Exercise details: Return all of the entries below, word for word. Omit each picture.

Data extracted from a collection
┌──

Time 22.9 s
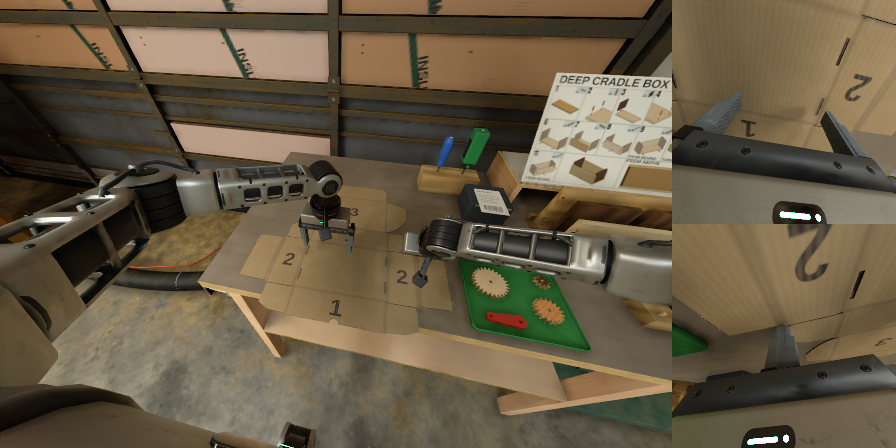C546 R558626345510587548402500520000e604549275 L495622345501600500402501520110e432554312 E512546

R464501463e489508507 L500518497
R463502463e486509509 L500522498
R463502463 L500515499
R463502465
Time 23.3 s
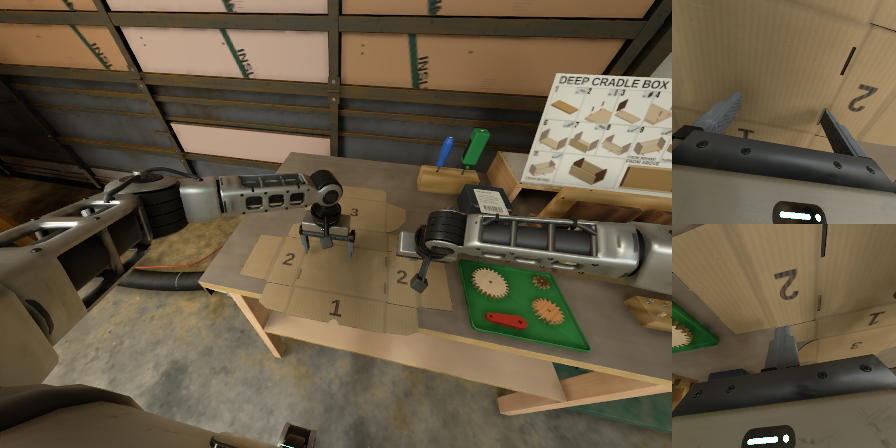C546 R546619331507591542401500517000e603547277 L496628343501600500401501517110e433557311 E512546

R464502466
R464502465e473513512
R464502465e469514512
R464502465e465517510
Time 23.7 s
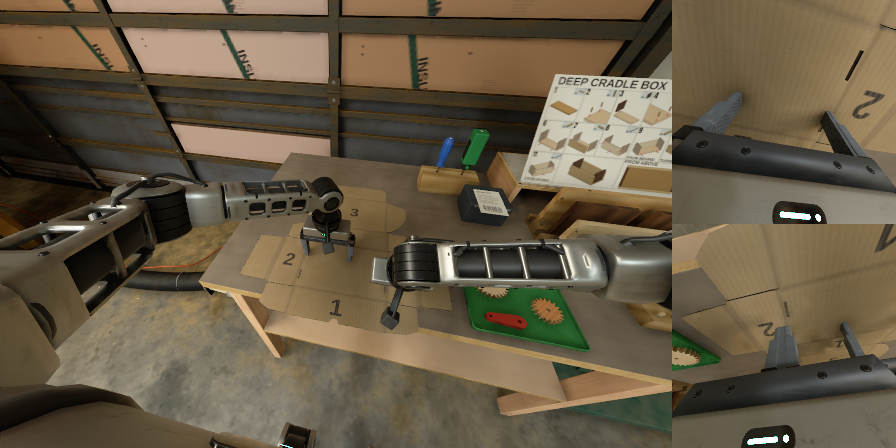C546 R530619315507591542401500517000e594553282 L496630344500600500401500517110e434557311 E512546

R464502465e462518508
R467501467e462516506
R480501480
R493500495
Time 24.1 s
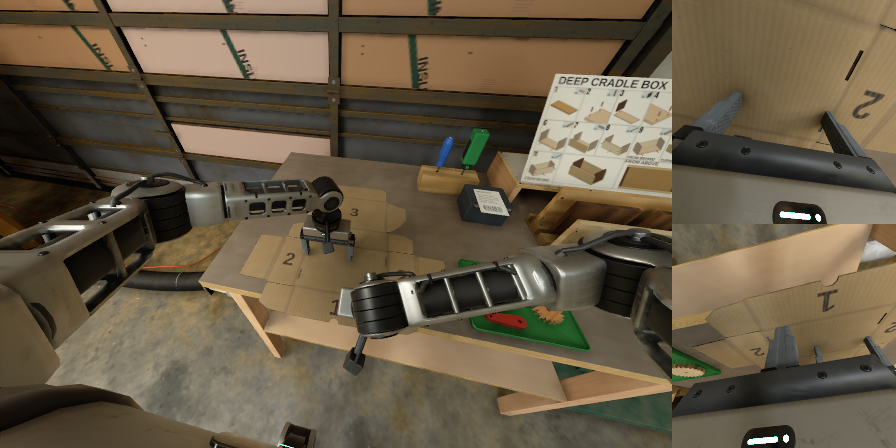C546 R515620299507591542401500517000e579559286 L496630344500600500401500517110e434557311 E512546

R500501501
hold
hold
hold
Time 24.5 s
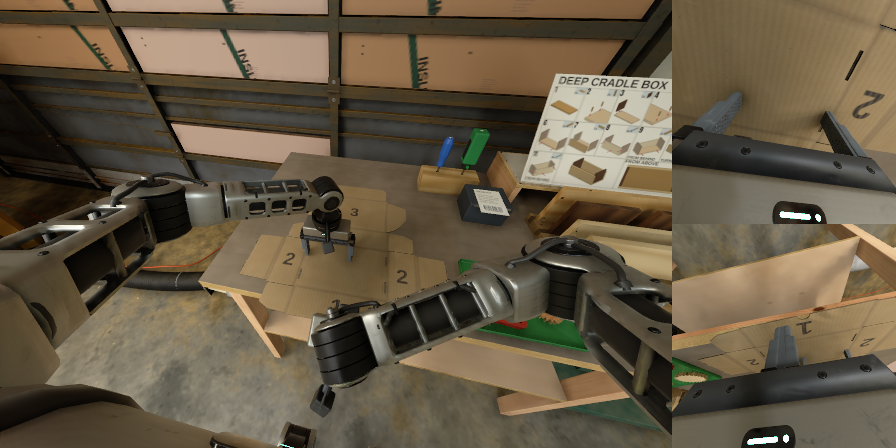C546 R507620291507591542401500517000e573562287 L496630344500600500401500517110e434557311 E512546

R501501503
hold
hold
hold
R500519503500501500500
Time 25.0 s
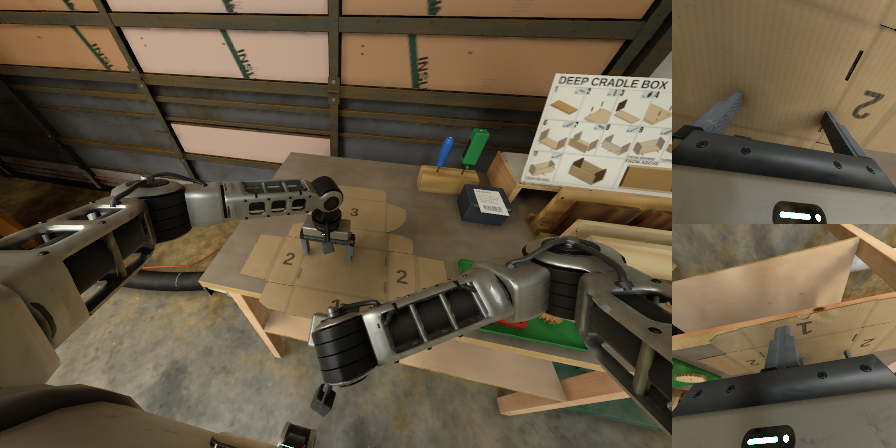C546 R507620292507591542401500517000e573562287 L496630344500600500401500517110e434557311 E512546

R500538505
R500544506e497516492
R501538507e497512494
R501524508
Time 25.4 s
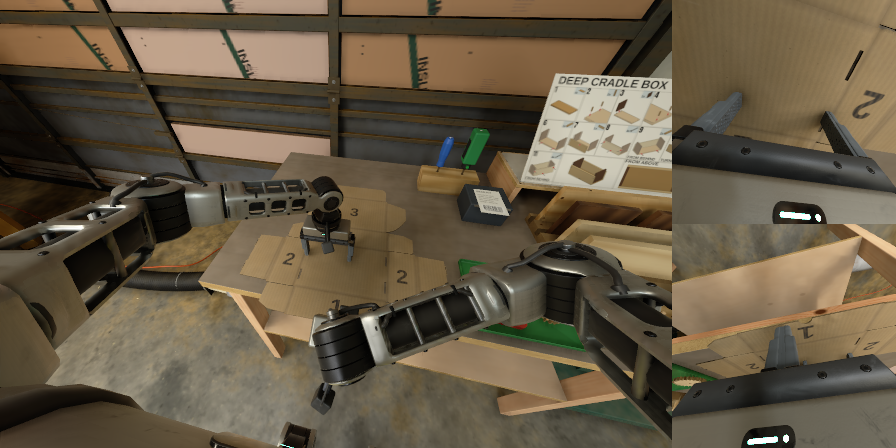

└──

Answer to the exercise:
Time 22.9 s
C546 R558626345510587548402500520000e604549275 L495622345501600500402501520110e432554312 E512546

R464501463e489508507 L500518497
R463502463e486509509 L500522498
R463502463 L500515499
R463502465
Time 23.3 s
C546 R546619331507591542401500517000e603547277 L496628343501600500401501517110e433557311 E512546

R464502466
R464502465e473513512
R464502465e469514512
R464502465e465517510
Time 23.7 s
C546 R530619315507591542401500517000e594553282 L496630344500600500401500517110e434557311 E512546

R464502465e462518508
R467501467e462516506
R480501480
R493500495
Time 24.1 s
C546 R515620299507591542401500517000e579559286 L496630344500600500401500517110e434557311 E512546

R500501501
hold
hold
hold
Time 24.5 s
C546 R507620291507591542401500517000e573562287 L496630344500600500401500517110e434557311 E512546

R501501503
hold
hold
hold
R500519503500501500500
Time 25.0 s
C546 R507620292507591542401500517000e573562287 L496630344500600500401500517110e434557311 E512546

R500538505
R500544506e497516492
R501538507e497512494
R501524508
Time 25.4 s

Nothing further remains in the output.